The slowest track is "Love Dot Com." (#6) at 125 bpm.
The album contains 2 cover songs.
1. 3 "Have You Never Been Mellow" is a cover of Olivia Newton-John's Have You Never Been Mellow.
2. 8 "Boggie Nights" is a cover of Heatwave's "Boogie Nights".
The non-stop mixing was done by two members of the DJ team MST; Kohtaroh Chuganji and Mitsugu Matsumoto.

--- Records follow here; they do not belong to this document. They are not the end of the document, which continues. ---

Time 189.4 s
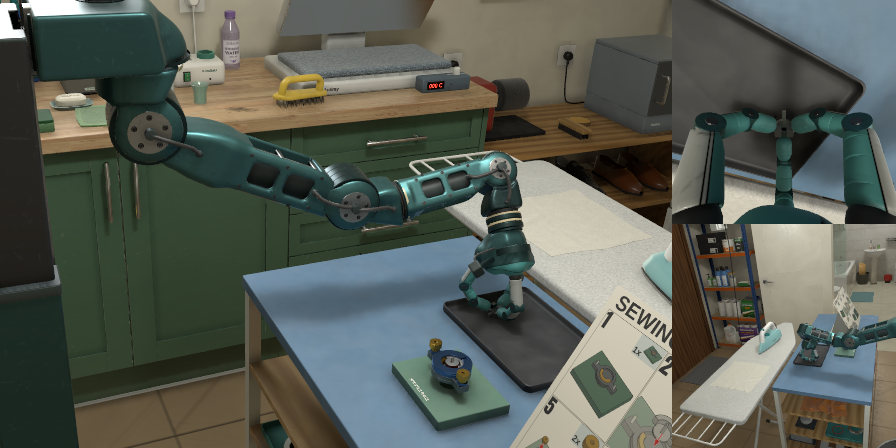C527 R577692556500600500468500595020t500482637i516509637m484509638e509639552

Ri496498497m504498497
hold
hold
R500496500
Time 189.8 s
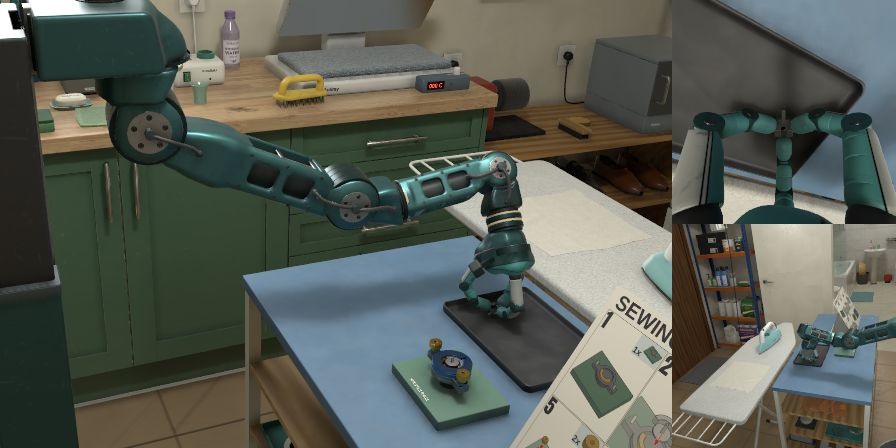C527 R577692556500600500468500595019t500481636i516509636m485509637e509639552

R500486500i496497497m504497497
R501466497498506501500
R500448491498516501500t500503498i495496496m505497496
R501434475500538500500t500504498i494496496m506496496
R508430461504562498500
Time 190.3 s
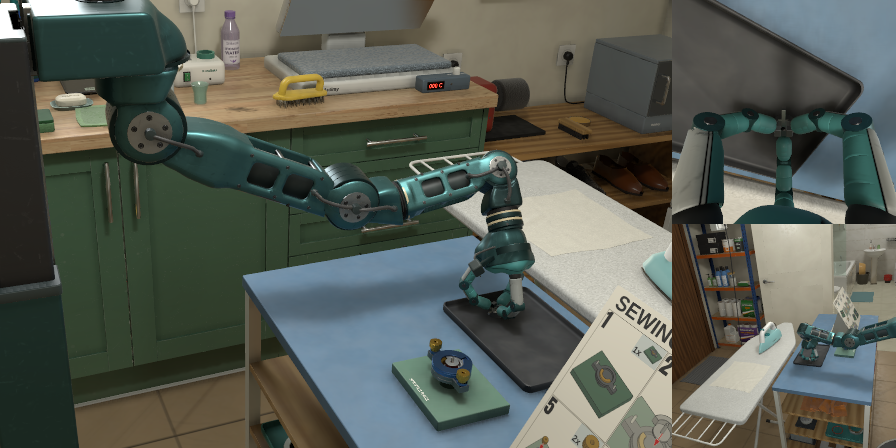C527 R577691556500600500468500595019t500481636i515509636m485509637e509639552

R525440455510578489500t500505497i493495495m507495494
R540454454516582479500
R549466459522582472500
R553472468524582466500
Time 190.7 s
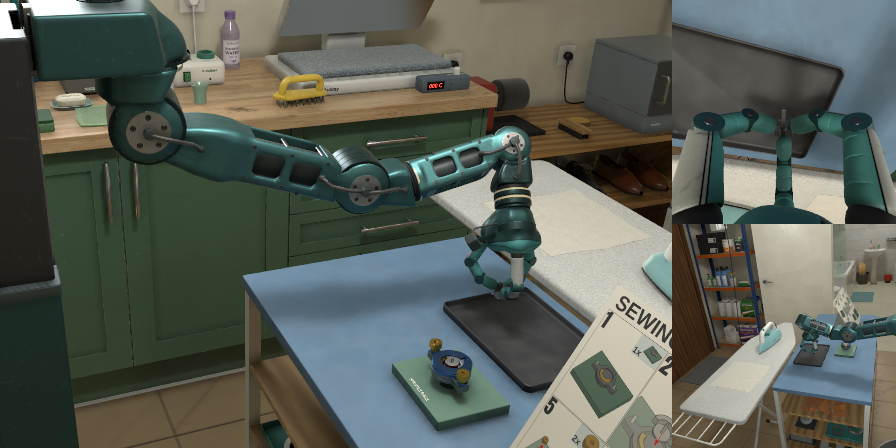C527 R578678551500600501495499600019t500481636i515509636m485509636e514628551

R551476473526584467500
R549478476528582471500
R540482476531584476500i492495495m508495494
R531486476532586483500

Several tracks on the album, including different remixes, can also be found on other Dancemania albums such as Delux 3, Extra, EX 6, Diamond, Diamond Complete Edition, Best Red, Happy Paradise, Fura Mania, Zip Mania II, Zip Mania III, Zip Mania Best, Bass #6, Bass #9, Club The Earth II, Speed 2, Speed 4, Speed 6, Speed Best 2001 or Speed G.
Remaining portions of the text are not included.